This is in response to the questions raised by Sagar…
Q. Is this your own endeavour or sponsored by your company?
A. The technical work is mostly done by us as employees of our company. We do the other activities like propagating, conducting workshops, involving students etc. as members of FSF-AP. Our company has been supporting us by allowing us to take time off at times for these activities.
Q. I'm sure you'll agree that English is necessary if the students want to go to college. And they are already familiar with Windows. Why then, do you want them to shift to using Telugu Linux?
A. When we were demonstrating Swecha, quite often people miscomprehended it to be our effort to save the Telugu language. I almost wholly disagree with that view. Swecha is not about the Telugu language, it is about the people who can be benefited by it. I will answer the question in 2 parts.
Why Telugu?
According to population census, about 65% in India are literate. Out of these, MIT (Ministry of Information Technology) statistics hold that only about 5% are educated in English. If any part of information technology (content and solutions) have to reach the remaining 95% literates, it is essential to have interfaces to computers in the local languages. In India, language divide is one of the foremost causes of digital divide. If we want to solve digital divide there is no way we can ignore the language part. So, the importance of Telugu.
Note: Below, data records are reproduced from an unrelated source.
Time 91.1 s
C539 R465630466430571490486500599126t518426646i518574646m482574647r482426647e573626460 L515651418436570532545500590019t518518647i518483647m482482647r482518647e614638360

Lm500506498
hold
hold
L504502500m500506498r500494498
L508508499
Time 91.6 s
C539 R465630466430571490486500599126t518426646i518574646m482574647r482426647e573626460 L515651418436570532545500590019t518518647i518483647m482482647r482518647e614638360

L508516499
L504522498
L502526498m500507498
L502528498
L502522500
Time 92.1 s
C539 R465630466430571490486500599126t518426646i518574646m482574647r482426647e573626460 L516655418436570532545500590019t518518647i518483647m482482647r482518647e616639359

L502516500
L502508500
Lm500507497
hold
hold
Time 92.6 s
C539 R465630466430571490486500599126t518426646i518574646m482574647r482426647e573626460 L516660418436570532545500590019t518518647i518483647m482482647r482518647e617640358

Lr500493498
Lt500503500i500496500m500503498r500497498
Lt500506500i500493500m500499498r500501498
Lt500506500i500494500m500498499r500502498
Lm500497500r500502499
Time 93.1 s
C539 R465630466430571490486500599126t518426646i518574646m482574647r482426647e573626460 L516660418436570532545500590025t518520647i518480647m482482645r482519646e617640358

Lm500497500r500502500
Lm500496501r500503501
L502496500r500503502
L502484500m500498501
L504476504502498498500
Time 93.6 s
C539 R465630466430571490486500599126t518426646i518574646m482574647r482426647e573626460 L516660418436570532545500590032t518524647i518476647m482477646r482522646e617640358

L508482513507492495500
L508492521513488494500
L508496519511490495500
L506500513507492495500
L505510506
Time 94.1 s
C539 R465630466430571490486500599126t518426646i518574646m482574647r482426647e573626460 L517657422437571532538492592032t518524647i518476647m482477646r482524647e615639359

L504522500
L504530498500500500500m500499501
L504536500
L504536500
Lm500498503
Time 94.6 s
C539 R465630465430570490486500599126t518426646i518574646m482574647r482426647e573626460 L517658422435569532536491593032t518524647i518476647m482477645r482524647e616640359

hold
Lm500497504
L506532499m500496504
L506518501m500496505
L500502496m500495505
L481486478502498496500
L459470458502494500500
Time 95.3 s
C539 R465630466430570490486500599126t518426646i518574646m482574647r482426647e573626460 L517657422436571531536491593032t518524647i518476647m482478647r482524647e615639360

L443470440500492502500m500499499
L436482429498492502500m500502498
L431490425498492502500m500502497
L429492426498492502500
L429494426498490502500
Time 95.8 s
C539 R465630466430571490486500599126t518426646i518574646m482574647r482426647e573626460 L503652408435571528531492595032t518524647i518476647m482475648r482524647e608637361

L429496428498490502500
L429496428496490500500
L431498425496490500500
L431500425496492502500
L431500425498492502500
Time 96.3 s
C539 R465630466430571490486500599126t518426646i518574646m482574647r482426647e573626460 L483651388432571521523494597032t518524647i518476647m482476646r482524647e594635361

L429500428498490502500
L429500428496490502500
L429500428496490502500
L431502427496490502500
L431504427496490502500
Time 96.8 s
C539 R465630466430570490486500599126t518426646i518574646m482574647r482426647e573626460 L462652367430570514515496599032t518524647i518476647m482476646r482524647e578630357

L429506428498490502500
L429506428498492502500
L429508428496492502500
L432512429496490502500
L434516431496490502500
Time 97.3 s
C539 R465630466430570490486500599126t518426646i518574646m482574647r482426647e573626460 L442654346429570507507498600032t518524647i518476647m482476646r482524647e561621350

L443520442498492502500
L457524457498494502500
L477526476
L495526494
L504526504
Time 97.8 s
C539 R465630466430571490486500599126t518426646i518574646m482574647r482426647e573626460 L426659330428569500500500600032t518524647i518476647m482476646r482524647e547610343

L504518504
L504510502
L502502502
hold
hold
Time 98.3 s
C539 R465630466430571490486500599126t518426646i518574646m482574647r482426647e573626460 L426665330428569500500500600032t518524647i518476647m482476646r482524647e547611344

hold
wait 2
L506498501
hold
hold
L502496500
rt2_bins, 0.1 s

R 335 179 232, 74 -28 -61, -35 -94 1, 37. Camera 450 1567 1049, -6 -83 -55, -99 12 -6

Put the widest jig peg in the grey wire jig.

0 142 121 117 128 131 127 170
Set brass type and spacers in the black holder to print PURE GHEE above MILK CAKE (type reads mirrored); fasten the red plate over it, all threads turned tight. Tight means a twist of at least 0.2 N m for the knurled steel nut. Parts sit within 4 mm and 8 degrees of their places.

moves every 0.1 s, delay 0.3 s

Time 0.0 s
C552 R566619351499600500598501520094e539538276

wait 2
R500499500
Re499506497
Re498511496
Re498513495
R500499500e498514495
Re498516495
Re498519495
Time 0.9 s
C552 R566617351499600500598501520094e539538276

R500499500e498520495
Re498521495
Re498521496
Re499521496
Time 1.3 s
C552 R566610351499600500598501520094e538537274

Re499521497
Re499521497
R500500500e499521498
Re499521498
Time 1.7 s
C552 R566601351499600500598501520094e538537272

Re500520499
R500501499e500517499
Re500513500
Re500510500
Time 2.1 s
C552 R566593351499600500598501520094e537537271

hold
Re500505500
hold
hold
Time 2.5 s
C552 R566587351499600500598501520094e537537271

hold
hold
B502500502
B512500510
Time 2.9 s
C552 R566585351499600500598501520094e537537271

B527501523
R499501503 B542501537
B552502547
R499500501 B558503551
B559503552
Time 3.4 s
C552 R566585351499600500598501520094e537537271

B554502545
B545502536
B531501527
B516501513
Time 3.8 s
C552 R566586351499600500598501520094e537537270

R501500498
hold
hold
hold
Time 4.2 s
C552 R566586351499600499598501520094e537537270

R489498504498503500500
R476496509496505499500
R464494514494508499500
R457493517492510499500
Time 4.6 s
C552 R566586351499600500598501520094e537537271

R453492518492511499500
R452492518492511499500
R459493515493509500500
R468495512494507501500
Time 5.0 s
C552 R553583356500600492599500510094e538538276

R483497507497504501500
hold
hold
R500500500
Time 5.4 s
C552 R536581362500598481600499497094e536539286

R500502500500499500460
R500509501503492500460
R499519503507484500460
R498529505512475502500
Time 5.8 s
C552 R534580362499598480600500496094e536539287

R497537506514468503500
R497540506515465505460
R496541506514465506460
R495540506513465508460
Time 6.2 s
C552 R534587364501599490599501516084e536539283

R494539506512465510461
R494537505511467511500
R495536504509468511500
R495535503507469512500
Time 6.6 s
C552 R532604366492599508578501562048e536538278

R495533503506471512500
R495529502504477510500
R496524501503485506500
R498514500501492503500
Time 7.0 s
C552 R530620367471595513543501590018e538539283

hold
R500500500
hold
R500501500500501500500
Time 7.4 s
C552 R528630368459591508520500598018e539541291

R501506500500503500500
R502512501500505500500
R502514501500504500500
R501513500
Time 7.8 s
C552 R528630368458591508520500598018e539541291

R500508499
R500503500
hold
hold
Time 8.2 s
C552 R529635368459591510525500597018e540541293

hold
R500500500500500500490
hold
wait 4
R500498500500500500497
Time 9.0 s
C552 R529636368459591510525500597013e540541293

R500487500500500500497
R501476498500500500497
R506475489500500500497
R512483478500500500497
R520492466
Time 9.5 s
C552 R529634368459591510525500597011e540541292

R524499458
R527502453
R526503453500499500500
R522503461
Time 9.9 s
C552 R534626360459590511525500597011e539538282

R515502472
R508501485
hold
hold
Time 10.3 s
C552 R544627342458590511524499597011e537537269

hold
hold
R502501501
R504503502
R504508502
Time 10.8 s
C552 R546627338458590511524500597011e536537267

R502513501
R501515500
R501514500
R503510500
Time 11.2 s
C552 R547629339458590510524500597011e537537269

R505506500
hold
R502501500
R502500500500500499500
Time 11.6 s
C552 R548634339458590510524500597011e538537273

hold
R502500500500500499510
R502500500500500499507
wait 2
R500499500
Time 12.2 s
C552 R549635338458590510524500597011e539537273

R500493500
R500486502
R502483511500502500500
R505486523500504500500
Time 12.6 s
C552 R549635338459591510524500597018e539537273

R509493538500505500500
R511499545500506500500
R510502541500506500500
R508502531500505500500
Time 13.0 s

When we say that we are working on providing "Telugu support for GNU/Linux", it does not mean that we expect GNOME or KDE Desktop to be used by a villager. We are working on providing architectural support for the development of new applications in native languages. Say, a village information system, crop prices or weather bulletin in the local language. Such applications can have a real impact on people. For all this, the local language support is essential.
By now, I'm sure u got my import when I say that Swecha is not really for the tech-savy mother-tongue patriot who wants to see the Desktop in his native language. It is for the millions of others who can communicate only in their native language.
Why GNU/Linux?
Sheer economics
If I were to deploy tens of thousands of computers in towns/villages to provide them with the benefits of information technology, I certainly don't want to pay a million $ to a corporate for the OS or software when I have a good (maybe better
alternative.
Freedom
This I think this the most important reason why Free Software should always be used. The philosophy is that I don't depend on anyone to solve my need. I don't want to wait praying while the corporate is doing feasibility analysis to decide if it wants to add a feature or a fix a bug for me. If a small community in Africa wanted a Desktop in their language, what are the odds that Microsoft or any other corporate would take up the project?
Present is not the Future
It may be true that Windows is the most popular desktop as of today. Given that the penetration of computers in our country is very small (estimating it to be less than a whole 1%), what significance really does the fact that these people are familiar with Windows have? When we have nearly 99% of the population waiting to be educated to use the technology, let us teach them the right thing!
Q. What stage is this project now?
A. Most of the important components are in place. We have fonts, keyboard layouts for input, browser and desktop application support for display of Telugu. Desktop string translations are in good progress. Telugu text-to-speech system with support for screen reader is ready. You can download the live cd and check out documentation at Swecha site.